CAPITOLO 14- LE MIE PAROLE


E’ decisamente raro svegliarsi al mattino in piena estate qui a Furore con un cielo cupo e tetro e la pioggia, che scende copiosa. Grosse nuvole, cariche d’acqua, lentamente fluttuano, divenendo sempre piu’ scure, sempre piu’ minacciose. Niente sole, stamane è completamente offuscato. Peccato per i turisti, i loro piani in merito alla tintarella sono andati leggermente a monte!. Ciò è palese dal lungomare silenzioso e solo, non c’è anima viva che si appresti a mangiare un gelato seduto al tavolo del bar, o ad incamminarsi con tanto di asciugamano sulla spalla verso la spiaggia.
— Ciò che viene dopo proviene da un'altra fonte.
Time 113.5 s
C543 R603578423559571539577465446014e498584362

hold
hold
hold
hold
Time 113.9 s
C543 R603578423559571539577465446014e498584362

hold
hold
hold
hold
Sbuffo, pensando che mi convenga restare a casa per l’intera giornata. Peraltro Carlo non sembra aver bisogno di me al bar. Brando mi ha lasciato un messaggio sul comodino, è in Capitaneria. Sono convinta che, quando è entrato in camera mia, mi abbia baciato sulla fronte. Chi non è a conoscenza del nostro grado di parentela senza dubbio penserebbe che siamo fidanzati. E invece no, il mio Brando non è altro che un fratello speciale e stupendo…il fratello che tutte vorrebbero. No aspettate un attimo, mi correggo: il fratello che tutte vorrebbero, eccetto quando conosci un ragazzo. Si perché è di un geloso che fa paura. Tuttavia non posso lamentarmi della sua condotta, ha saputo di Damiano e soprattutto di quel piccolo particolare che il suo collega non mi aveva menzionato eppure non si è scomposto piu’ di tanto. Ciò è abbastanza strano: quando lasciai Ermanno, dopo il suo tradimento, quasi non lo prendeva a mazzate per quello che mi aveva fatto, per quanto mi aveva fatta soffrire. Il mio Brando, il mio cavaliere per tutta la vita.
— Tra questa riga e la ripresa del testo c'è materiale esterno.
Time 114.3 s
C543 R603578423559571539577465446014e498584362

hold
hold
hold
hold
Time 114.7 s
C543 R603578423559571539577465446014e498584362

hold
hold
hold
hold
Sono seduta sullo sgabello azzurro in camera mia, al primo piano. Occhiali per la vista dalla montatura nera e matita tra i denti. Computer acceso e documento Word in bella vista, senza contare gli infiniti fogli che ho sulla scrivania. Sto tentando in tutti i modi di buttare giu’ un nuovo articolo, da inviare alla redazione del mio giornale. Stavolta mi tocca raccontare ai miei lettori del Fiordo e della messa in sicurezza della montagna. E’ vero che l’intervento da parte della Capitaneria e dei Carabinieri è terminato, ma è pur sempre giusto dire ai cittadini ciò che realmente è accaduto. Un altro po’ spacco gli incisivi superiori nel mordere violentemente la matita. La Capitaneria, eh? Il Fiordo, eh Cecilia? Tutti luoghi semplici, che non ti ricordano nulla. Proprio nulla.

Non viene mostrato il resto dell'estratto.